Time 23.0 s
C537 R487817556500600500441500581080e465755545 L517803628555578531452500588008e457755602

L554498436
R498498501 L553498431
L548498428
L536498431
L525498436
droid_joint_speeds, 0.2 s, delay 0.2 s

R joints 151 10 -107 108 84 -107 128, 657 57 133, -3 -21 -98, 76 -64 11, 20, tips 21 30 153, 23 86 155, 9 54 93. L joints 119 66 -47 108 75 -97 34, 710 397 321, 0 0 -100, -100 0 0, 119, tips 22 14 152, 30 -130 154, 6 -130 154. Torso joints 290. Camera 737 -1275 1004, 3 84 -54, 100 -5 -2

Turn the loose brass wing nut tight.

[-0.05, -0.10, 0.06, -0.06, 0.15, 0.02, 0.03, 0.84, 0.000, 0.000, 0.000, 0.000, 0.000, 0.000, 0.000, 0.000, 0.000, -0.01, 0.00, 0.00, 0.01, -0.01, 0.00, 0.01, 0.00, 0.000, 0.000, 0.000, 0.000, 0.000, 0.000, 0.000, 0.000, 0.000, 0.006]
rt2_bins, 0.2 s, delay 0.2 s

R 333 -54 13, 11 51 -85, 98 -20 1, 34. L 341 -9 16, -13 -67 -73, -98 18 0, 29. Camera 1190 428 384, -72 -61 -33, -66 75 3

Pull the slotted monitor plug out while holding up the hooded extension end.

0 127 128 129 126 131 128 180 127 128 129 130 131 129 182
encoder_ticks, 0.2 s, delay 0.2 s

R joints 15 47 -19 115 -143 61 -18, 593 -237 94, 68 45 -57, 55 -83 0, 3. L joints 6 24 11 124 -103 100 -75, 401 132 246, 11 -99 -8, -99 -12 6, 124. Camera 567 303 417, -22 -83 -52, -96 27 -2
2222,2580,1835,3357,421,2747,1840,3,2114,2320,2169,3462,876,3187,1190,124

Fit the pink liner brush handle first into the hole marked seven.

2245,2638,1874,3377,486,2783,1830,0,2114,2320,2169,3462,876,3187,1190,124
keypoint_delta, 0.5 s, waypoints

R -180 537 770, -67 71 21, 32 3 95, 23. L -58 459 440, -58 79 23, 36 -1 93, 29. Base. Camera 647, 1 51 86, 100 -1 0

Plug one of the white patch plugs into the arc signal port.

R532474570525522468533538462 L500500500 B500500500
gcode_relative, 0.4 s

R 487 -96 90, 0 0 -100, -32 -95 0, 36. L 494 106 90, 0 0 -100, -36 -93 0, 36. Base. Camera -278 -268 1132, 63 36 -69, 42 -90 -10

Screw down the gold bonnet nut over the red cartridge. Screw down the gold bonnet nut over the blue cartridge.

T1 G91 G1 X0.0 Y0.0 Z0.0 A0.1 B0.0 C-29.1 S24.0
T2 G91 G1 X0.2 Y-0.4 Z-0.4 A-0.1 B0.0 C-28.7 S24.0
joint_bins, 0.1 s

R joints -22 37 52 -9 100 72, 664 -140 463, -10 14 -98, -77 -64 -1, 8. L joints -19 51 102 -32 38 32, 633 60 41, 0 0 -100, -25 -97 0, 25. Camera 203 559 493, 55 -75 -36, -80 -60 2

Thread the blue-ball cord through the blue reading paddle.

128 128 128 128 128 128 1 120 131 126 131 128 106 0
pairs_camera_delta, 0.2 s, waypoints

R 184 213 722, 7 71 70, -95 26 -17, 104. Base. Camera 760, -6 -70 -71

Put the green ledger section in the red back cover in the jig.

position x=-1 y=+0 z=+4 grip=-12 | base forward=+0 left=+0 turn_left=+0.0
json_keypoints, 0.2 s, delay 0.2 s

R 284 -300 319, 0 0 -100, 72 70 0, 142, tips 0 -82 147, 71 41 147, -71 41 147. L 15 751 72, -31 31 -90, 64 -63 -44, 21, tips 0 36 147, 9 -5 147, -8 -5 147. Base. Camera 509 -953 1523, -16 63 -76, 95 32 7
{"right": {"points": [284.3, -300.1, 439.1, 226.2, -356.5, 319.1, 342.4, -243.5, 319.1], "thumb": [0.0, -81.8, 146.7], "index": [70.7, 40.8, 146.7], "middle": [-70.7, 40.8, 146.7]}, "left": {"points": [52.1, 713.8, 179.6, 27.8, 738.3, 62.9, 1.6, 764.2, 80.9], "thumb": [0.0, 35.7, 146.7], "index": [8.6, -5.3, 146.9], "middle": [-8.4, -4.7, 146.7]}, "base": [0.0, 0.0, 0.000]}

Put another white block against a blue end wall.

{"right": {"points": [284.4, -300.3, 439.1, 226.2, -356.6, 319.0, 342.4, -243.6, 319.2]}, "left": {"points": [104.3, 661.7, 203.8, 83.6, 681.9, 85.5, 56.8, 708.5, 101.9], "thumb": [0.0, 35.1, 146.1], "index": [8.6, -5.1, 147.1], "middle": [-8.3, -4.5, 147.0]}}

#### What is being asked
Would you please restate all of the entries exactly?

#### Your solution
Time 23.0 s
C537 R487817556500600500441500581080e465755545 L517803628555578531452500588008e457755602

L554498436
R498498501 L553498431
L548498428
L536498431
L525498436
droid_joint_speeds, 0.2 s, delay 0.2 s

R joints 151 10 -107 108 84 -107 128, 657 57 133, -3 -21 -98, 76 -64 11, 20, tips 21 30 153, 23 86 155, 9 54 93. L joints 119 66 -47 108 75 -97 34, 710 397 321, 0 0 -100, -100 0 0, 119, tips 22 14 152, 30 -130 154, 6 -130 154. Torso joints 290. Camera 737 -1275 1004, 3 84 -54, 100 -5 -2

Turn the loose brass wing nut tight.

[-0.05, -0.10, 0.06, -0.06, 0.15, 0.02, 0.03, 0.84, 0.000, 0.000, 0.000, 0.000, 0.000, 0.000, 0.000, 0.000, 0.000, -0.01, 0.00, 0.00, 0.01, -0.01, 0.00, 0.01, 0.00, 0.000, 0.000, 0.000, 0.000, 0.000, 0.000, 0.000, 0.000, 0.000, 0.006]
rt2_bins, 0.2 s, delay 0.2 s

R 333 -54 13, 11 51 -85, 98 -20 1, 34. L 341 -9 16, -13 -67 -73, -98 18 0, 29. Camera 1190 428 384, -72 -61 -33, -66 75 3

Pull the slotted monitor plug out while holding up the hooded extension end.

0 127 128 129 126 131 128 180 127 128 129 130 131 129 182
encoder_ticks, 0.2 s, delay 0.2 s

R joints 15 47 -19 115 -143 61 -18, 593 -237 94, 68 45 -57, 55 -83 0, 3. L joints 6 24 11 124 -103 100 -75, 401 132 246, 11 -99 -8, -99 -12 6, 124. Camera 567 303 417, -22 -83 -52, -96 27 -2
2222,2580,1835,3357,421,2747,1840,3,2114,2320,2169,3462,876,3187,1190,124

Fit the pink liner brush handle first into the hole marked seven.

2245,2638,1874,3377,486,2783,1830,0,2114,2320,2169,3462,876,3187,1190,124
keypoint_delta, 0.5 s, waypoints

R -180 537 770, -67 71 21, 32 3 95, 23. L -58 459 440, -58 79 23, 36 -1 93, 29. Base. Camera 647, 1 51 86, 100 -1 0

Plug one of the white patch plugs into the arc signal port.

R532474570525522468533538462 L500500500 B500500500
gcode_relative, 0.4 s

R 487 -96 90, 0 0 -100, -32 -95 0, 36. L 494 106 90, 0 0 -100, -36 -93 0, 36. Base. Camera -278 -268 1132, 63 36 -69, 42 -90 -10

Screw down the gold bonnet nut over the red cartridge. Screw down the gold bonnet nut over the blue cartridge.

T1 G91 G1 X0.0 Y0.0 Z0.0 A0.1 B0.0 C-29.1 S24.0
T2 G91 G1 X0.2 Y-0.4 Z-0.4 A-0.1 B0.0 C-28.7 S24.0
joint_bins, 0.1 s

R joints -22 37 52 -9 100 72, 664 -140 463, -10 14 -98, -77 -64 -1, 8. L joints -19 51 102 -32 38 32, 633 60 41, 0 0 -100, -25 -97 0, 25. Camera 203 559 493, 55 -75 -36, -80 -60 2

Thread the blue-ball cord through the blue reading paddle.

128 128 128 128 128 128 1 120 131 126 131 128 106 0
pairs_camera_delta, 0.2 s, waypoints

R 184 213 722, 7 71 70, -95 26 -17, 104. Base. Camera 760, -6 -70 -71

Put the green ledger section in the red back cover in the jig.

position x=-1 y=+0 z=+4 grip=-12 | base forward=+0 left=+0 turn_left=+0.0
json_keypoints, 0.2 s, delay 0.2 s

R 284 -300 319, 0 0 -100, 72 70 0, 142, tips 0 -82 147, 71 41 147, -71 41 147. L 15 751 72, -31 31 -90, 64 -63 -44, 21, tips 0 36 147, 9 -5 147, -8 -5 147. Base. Camera 509 -953 1523, -16 63 -76, 95 32 7
{"right": {"points": [284.3, -300.1, 439.1, 226.2, -356.5, 319.1, 342.4, -243.5, 319.1], "thumb": [0.0, -81.8, 146.7], "index": [70.7, 40.8, 146.7], "middle": [-70.7, 40.8, 146.7]}, "left": {"points": [52.1, 713.8, 179.6, 27.8, 738.3, 62.9, 1.6, 764.2, 80.9], "thumb": [0.0, 35.7, 146.7], "index": [8.6, -5.3, 146.9], "middle": [-8.4, -4.7, 146.7]}, "base": [0.0, 0.0, 0.000]}

Put another white block against a blue end wall.

{"right": {"points": [284.4, -300.3, 439.1, 226.2, -356.6, 319.0, 342.4, -243.6, 319.2]}, "left": {"points": [104.3, 661.7, 203.8, 83.6, 681.9, 85.5, 56.8, 708.5, 101.9], "thumb": [0.0, 35.1, 146.1], "index": [8.6, -5.1, 147.1], "middle": [-8.3, -4.5, 147.0]}}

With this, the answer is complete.